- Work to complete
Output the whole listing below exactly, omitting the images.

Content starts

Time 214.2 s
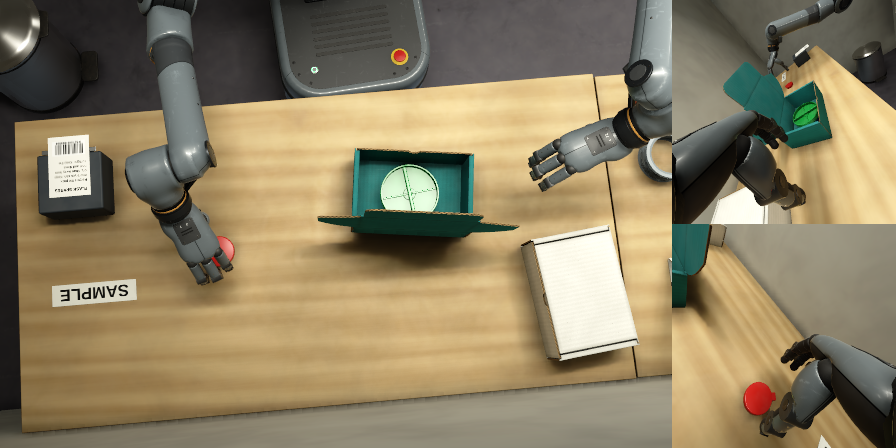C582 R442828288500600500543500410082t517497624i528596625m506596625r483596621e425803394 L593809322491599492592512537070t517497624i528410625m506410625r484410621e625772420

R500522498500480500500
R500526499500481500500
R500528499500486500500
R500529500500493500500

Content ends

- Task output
Time 214.2 s
C582 R442828288500600500543500410082t517497624i528596625m506596625r483596621e425803394 L593809322491599492592512537070t517497624i528410625m506410625r484410621e625772420

R500522498500480500500
R500526499500481500500
R500528499500486500500
R500529500500493500500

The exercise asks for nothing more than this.